University of Vermont classics professor M.D. Usher has a way of getting caught up in regime-change protests. During a conference in Cairo last month, he was hustled out of Tahrir Square, a site that struck him as “a kind of Occupy Wall Street space.” A year ago, in the middle of a monthlong teaching stint at the University of Malawi, he witnessed the campus erupting in blockades and overturned cars in reaction to the African country’s latest ruler.
“Without exaggeration, I can say that I saw it first,” Usher declares of the latter instance.
He’ll be showing slides from both experiences at a talk he’s giving at UVM this coming Tuesday evening. Entitled “Agamemnon in Africa, Ulysses in Ulaanbaatar: Classics Gone Global,” the talk is one of this year’s two public Dean’s Lectures — a series awarded to accomplished faculty with a knack for communicating their academic research to students and general audiences.
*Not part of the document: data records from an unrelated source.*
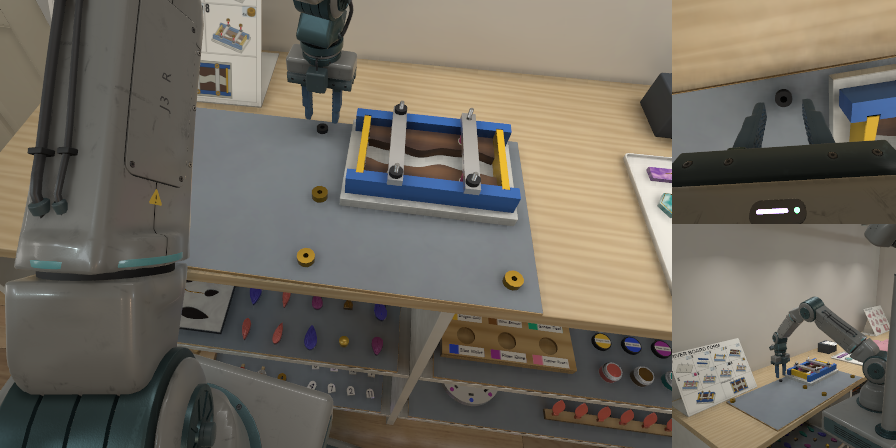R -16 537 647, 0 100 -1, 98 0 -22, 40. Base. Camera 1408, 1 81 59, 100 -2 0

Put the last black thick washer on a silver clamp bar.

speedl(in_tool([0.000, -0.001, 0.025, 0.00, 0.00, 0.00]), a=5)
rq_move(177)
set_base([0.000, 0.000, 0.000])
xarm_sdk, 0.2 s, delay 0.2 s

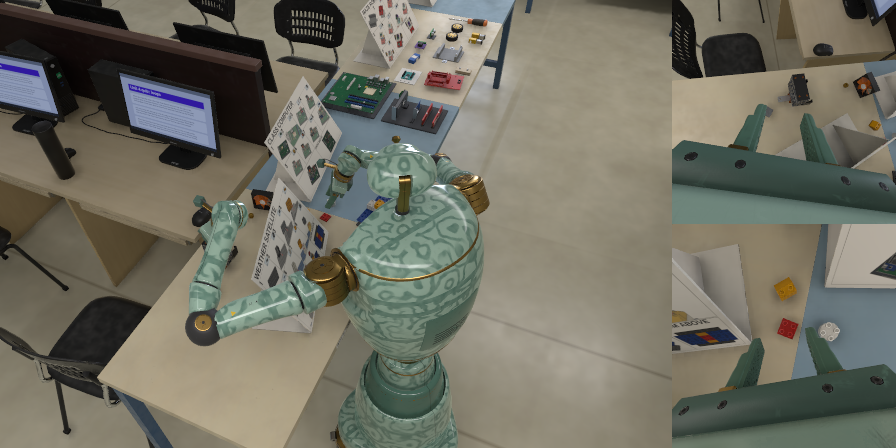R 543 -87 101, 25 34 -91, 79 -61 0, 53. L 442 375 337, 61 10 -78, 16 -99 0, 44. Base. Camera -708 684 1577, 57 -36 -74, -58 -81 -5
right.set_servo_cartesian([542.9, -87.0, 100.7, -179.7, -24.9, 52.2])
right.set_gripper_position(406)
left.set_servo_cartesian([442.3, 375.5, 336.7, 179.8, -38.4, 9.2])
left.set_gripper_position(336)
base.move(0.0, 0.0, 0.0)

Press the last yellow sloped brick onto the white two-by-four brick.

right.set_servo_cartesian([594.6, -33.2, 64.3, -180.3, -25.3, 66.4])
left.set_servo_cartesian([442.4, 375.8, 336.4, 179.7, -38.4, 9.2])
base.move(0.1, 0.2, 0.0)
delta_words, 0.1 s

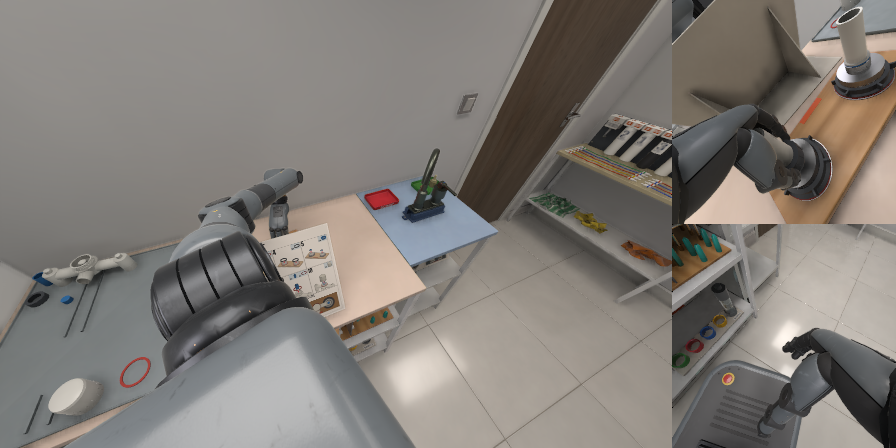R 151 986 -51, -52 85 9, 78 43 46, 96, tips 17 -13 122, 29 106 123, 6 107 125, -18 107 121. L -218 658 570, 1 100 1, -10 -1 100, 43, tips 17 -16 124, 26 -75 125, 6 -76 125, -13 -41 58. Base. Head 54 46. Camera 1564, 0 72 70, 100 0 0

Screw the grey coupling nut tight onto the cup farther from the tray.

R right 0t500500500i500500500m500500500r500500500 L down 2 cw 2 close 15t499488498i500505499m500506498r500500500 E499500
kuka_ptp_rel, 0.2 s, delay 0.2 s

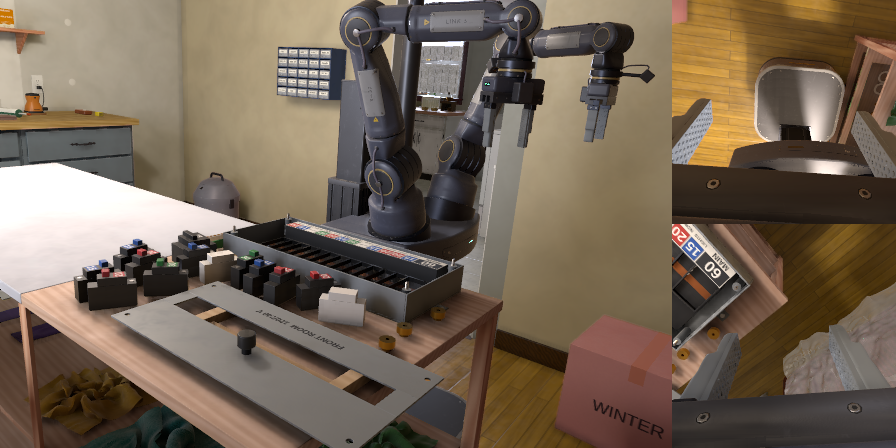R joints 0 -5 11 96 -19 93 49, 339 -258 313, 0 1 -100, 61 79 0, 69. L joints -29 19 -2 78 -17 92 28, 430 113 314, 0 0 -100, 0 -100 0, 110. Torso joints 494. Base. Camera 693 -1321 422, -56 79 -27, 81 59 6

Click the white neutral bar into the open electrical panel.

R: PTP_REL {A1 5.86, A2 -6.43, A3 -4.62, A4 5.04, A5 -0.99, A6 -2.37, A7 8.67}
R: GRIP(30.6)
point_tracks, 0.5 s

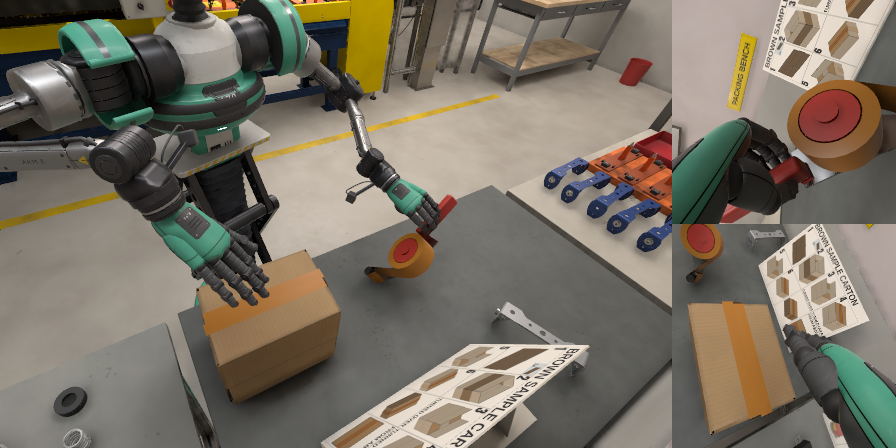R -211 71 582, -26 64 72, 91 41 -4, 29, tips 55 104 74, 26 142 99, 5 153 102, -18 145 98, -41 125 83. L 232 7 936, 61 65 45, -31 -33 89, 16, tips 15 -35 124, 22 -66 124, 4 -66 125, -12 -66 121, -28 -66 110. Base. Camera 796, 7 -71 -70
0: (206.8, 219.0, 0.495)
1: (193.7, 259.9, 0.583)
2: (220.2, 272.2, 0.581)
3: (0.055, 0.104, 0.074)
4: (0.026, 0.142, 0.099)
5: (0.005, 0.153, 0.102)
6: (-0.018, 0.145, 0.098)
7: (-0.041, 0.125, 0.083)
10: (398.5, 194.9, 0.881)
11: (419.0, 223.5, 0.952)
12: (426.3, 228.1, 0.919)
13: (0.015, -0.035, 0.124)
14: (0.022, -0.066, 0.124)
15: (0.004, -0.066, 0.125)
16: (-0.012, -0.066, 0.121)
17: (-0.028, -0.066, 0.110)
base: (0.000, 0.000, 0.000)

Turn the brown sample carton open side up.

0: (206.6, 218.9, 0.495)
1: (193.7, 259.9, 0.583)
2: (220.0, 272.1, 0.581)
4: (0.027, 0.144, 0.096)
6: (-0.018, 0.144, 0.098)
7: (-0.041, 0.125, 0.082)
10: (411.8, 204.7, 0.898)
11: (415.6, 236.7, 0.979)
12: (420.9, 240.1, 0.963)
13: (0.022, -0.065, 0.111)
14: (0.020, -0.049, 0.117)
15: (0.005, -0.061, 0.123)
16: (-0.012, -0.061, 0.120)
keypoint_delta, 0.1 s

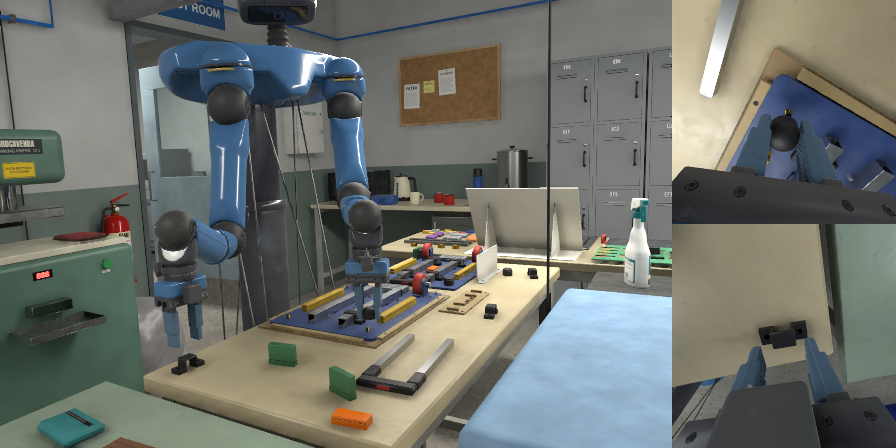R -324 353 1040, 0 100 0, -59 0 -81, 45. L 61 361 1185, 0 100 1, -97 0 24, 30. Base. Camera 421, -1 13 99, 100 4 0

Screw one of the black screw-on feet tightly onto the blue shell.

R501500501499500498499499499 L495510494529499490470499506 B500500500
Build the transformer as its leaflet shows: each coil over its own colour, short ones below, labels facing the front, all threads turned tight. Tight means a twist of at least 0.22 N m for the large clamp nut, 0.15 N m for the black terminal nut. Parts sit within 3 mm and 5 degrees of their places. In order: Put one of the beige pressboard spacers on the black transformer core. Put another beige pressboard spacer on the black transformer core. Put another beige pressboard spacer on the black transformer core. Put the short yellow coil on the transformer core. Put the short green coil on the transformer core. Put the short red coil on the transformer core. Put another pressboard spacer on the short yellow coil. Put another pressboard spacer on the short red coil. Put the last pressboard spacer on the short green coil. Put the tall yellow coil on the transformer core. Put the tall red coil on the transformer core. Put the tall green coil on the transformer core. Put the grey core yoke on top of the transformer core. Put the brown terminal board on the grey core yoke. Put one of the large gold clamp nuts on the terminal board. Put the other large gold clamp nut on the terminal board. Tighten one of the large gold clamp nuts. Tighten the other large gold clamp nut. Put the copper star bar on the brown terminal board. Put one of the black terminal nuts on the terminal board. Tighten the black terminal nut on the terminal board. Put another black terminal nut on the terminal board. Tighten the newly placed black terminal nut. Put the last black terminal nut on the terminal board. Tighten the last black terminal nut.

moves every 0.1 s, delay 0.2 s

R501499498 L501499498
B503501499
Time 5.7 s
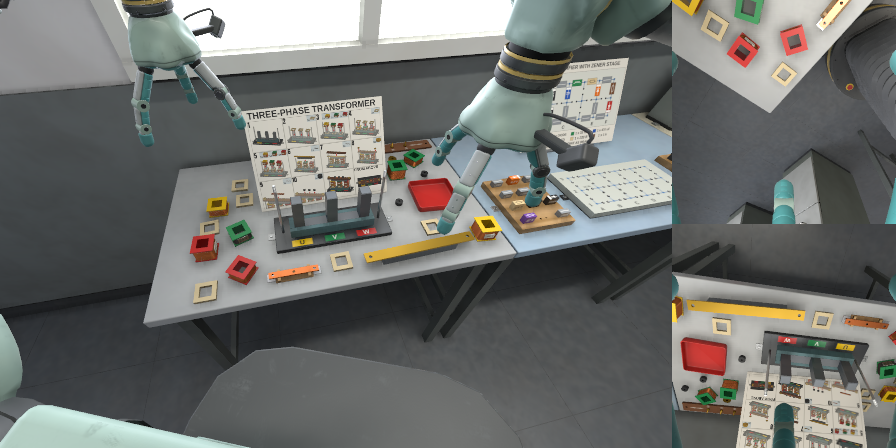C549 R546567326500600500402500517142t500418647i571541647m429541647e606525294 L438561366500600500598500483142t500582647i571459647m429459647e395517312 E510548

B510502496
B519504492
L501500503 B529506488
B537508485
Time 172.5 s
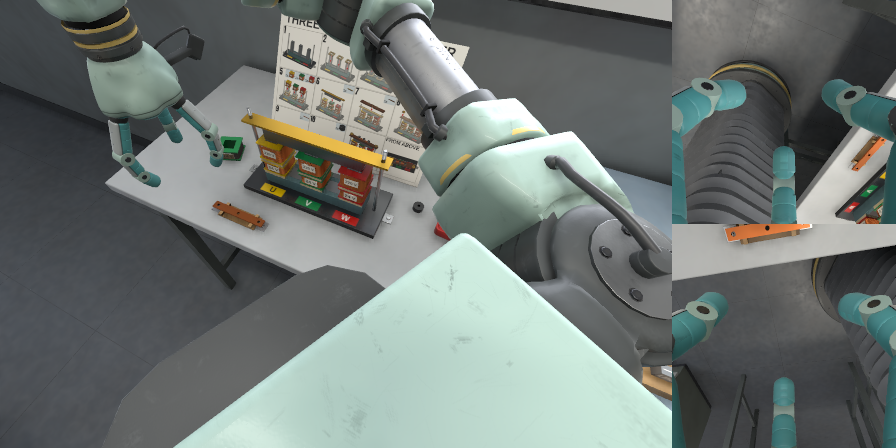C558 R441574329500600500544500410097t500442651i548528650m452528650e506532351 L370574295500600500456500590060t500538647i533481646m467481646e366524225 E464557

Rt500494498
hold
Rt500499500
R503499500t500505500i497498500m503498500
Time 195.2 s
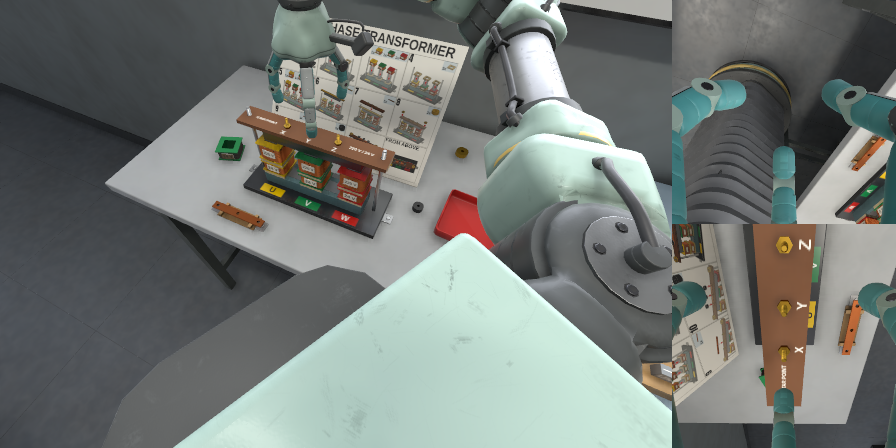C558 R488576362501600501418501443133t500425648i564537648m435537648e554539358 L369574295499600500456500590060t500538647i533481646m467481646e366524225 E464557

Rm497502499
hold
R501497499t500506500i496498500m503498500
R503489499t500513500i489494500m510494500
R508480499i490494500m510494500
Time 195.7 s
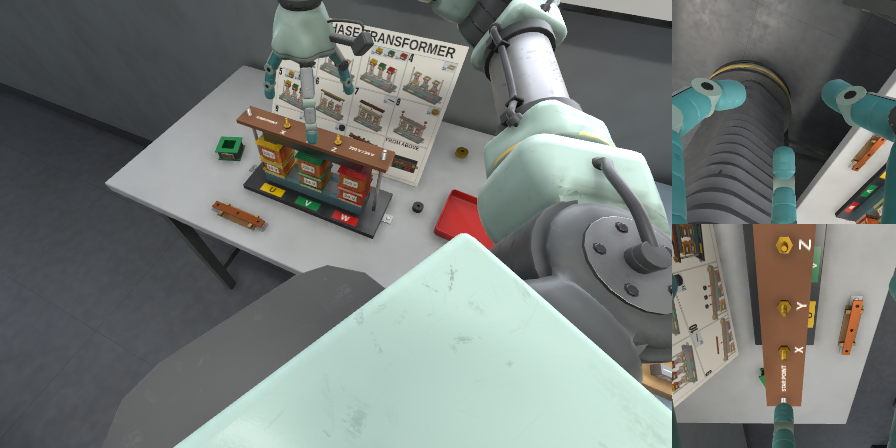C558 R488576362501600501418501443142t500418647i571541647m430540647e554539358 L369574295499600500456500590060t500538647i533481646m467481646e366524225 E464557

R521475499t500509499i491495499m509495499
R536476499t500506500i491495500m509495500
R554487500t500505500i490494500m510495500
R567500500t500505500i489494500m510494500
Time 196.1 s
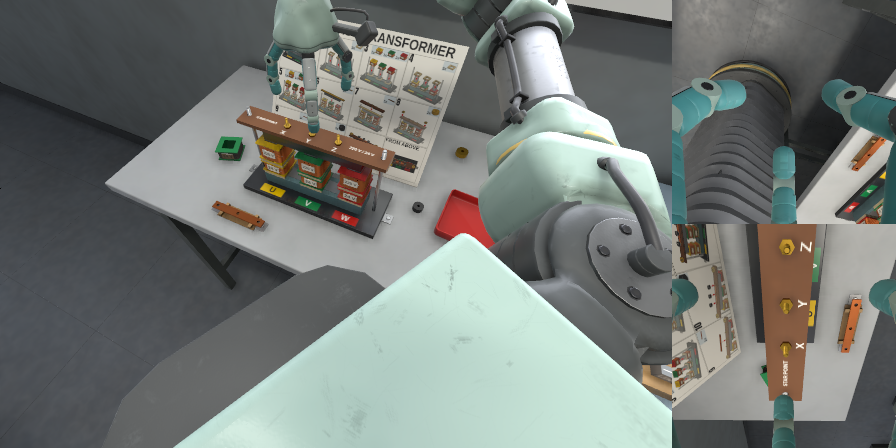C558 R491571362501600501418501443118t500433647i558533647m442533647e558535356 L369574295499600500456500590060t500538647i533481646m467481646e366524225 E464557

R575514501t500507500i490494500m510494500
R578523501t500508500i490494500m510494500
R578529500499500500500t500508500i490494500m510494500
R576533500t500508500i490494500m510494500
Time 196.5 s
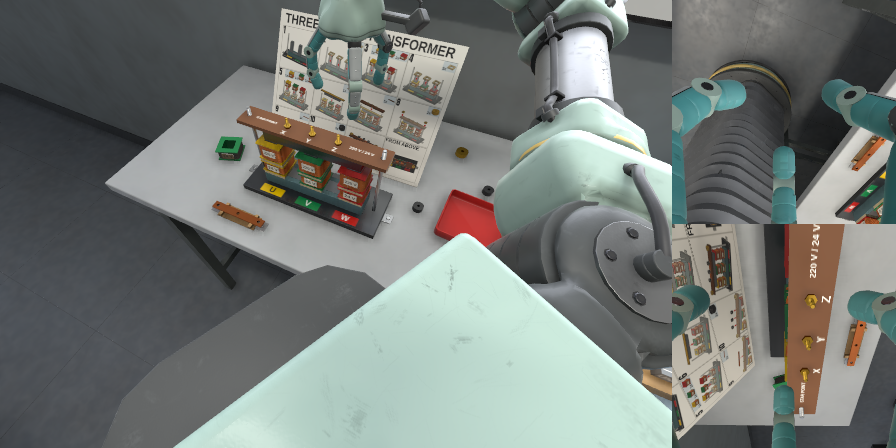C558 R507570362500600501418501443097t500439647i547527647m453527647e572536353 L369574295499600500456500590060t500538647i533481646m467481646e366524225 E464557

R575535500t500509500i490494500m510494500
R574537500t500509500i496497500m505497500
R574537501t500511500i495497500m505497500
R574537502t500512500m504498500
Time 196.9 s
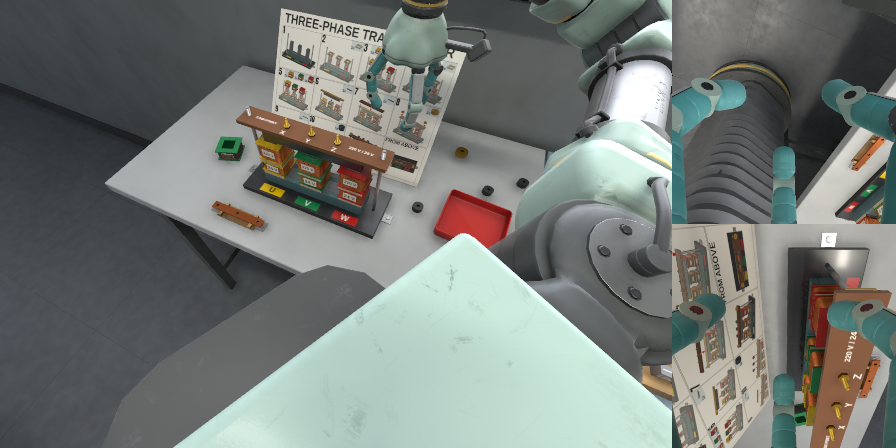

Why is a classics prof talking about the likes of the Arab Spring? Usher believes emerging democracies such as those in Egypt and Malawi could learn much from Greek literature, particularly Aeschylus’ triad of tragedies known as the Oresteia.
Aeschylus wrote Agamemnon, The Libation Bearers and The Eumenides in 458 BC, when “small Athens had just defeated great Persia,” Usher explains. It was the height of Athens’ experiment with democracy, and new ideas of justice and governing were on the rise. Set mostly in a mythical era, the trilogy concerns the case of Orestes, who murders his mother because she murdered his father. Orestes is ultimately tried by a jury of Athenian citizens, who spare him the death sentence. Reason and democratic processes prevail over the old order’s endless cycle of revenge killings.
Usher isn’t the only classical scholar to deem the Oresteia relevant to ongoing struggles to establish democratic states. His talk will address the work of British classicist George Thomson, who developed the first Marxist interpretations of Greek literature. As Usher will show, Thomson’s late-1930s translation of the Aeschylus trilogy inspired filmmaker Pier Paolo Pasolini’s 1970 documentary Notes Toward an African Orestes, filmed in newly postcolonial Africa.
Though Usher will also comment on Greek epic poetry’s fundamental orality and his own encounter with a still-living oral epic tradition in Mongolia, the bulk of his talk will cast the tragedies as touchstones for political struggles around the world.
“The tendency is to see Western literature as insular and imperialist,” Usher observes. “But if you actually look at these texts with fresh eyes, they do speak to emerging democracies. The Greeks invented democracy, more or less, and if democracy is going to be the new paradigm, you need to look back at Greek literature.”